Für die in der gesetzlich geregelten Einzugsermächtigung zugleich enthaltene Ermächtigung zur Schadensliquidation spricht auch, daß die Klägerin im Außenverhältnis als Inhaberin der Forderung aufzutreten hat: Die Einzugsstelle ist nämlich im Streit um die Beitragspflicht und die Beitragshöhe Partei (vgl §§ 1399 Abs 2 RVO, 121 Abs 2 AVG, 182 Abs 1 Halbs 2 AFG). Im Falle einer solchen "Inkassoermächtigung" durch Übertragung der Forderung im Außenverhältnis - fiduziarische Abtretung - besteht jedenfalls dann kein Grund, die Ermächtigung auf die Forderung selbst zu beschränken und die Schadensliquidation zu versagen, wenn, wie hier, die eigentlichen Forderungsinhaber kein Interesse daran haben, die Schadensersatzforderung selbst zu verfolgen (zur fiduziarischen Abtretung vgl Palandt-Heinrichs, BGB, 39. Aufl, § 398 Anm 6 und 7; Reimann, Juristische Schulung 1972, 170).

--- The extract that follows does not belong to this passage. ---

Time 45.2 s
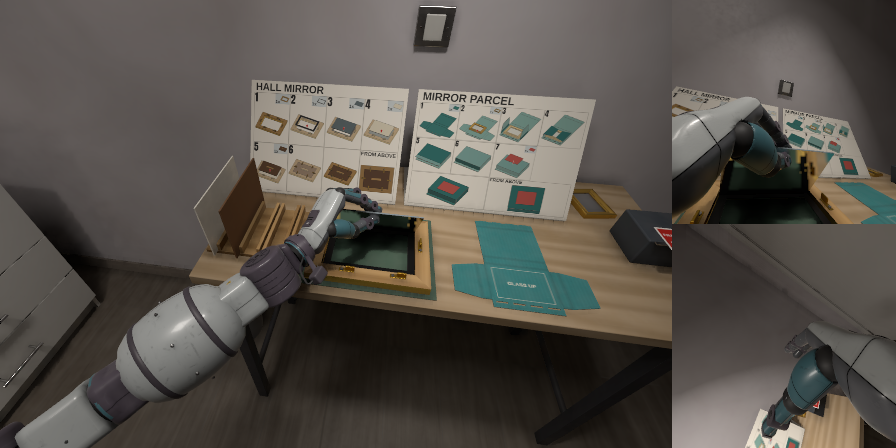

Das Ergebnis, daß die gesetzlichen Ermächtigungsvorschriften auch die Schadensliquidation umfassen, wird auch dadurch nahegelegt, daß die Einzugsstelle in durchaus sinnvoller Praxis die im Wege des Schadensersatzes erlangten Einnahmen buchungsmäßig nur als Beiträge an die beklagten Versicherungsträger weitergeleitet und daß diese Einnahmen von diesen Versicherungsträgern auch als "Beiträge" vereinnahmt und verbucht werden.

Für den genannten Umfang der gesetzlichen Ermächtigung spricht schließlich, daß eine nichtgesetzliche Ermächtigung unwirksam wäre. Nach § 30 Abs 2 SGB 4 dürfen Aufgaben anderer Versicherungsträger und Träger öffentlicher Verwaltungen nur aufgrund eines Gesetzes übertragen werden. Zu den Aufgaben in diesem Sinne gehört auch die Verfolgung von Schadensersatzansprüchen, die an die Stelle von hoheitlich zu verfolgenden Beitragsansprüchen treten. Auch Verwaltungsvereinbarungen, die nach § 30 Abs 2 Satz 2 SGB 4 unberührt bleiben, bedürfen der gesetzlichen Ermächtigung (vgl Hauck/Haines, SGB IV, 1 Stand: Juni 1977, § 30 Anm 13; Krause in Gemeinschaftskommentar - SGB IV, § 30 Anm 13). Wollte man demnach die hier befürwortete weite Auslegung der gesetzlichen Ermächtigungsvorschriften ablehnen, so wäre eine Ermächtigung der Einzugsstellen zur Geltendmachung von Schadensersatzforderungen nicht zu begründen. Die Einzugsstellen wären in solchen Schadensersatzprozessen nicht aktiv legitimiert, die Schadensersatzklagen müßten ohne Sachprüfung abgewiesen werden.

Es besteht kein überzeugender Grund dafür, der BMA habe von der Verordnungsermächtigung nicht in vollem Umfang Gebrauch gemacht. Selbst wenn er nicht an die Kosten von Schadensersatzprozessen gedacht haben sollte, besteht keine ausfüllungsbedürftige Lücke in den VergütungsVO'en. Die pauschale Abgeltung, die die Ermächtigung ermöglichte - und die § 184 Satz 1 AFG ausdrücklich anordnet - weist darauf hin, daß auch unbeachtete Kosten abgegolten sein sollen. Da die VergütungsVO'en nur nach Anhörung der Bundesverbände der gesetzlichen Krankenkassen ergehen durften, hätten diese Verbände dem BMA dabei deutlich machen müssen, daß bei der Verfolgung von Schadensersatzansprüchen Kosten entstehen, die die Höhe der Pauschale beeinflussen müssen, was aber offenbar nicht geschehen ist. Dies gilt jedenfalls dann, wenn diese Kosten tatsächlich in einem Umfang anfallen, daß sie bei der Festsetzung der Pauschale ins Gewicht fallen. Falls diese Kosten wegen der Veränderung der gesamtwirtschaftlichen Lage und der sich häufenden Konkurse erst in neuerer Zeit in beachtlichem Umfang anfallen sollten, ist es Aufgabe der Einzugsstellen, über ihre anhörungsberechtigten Verbände eine Änderung der VergütungsVO herbeizuführen.

Die Kostenentscheidung beruht auf § 194 Abs 4 SGG.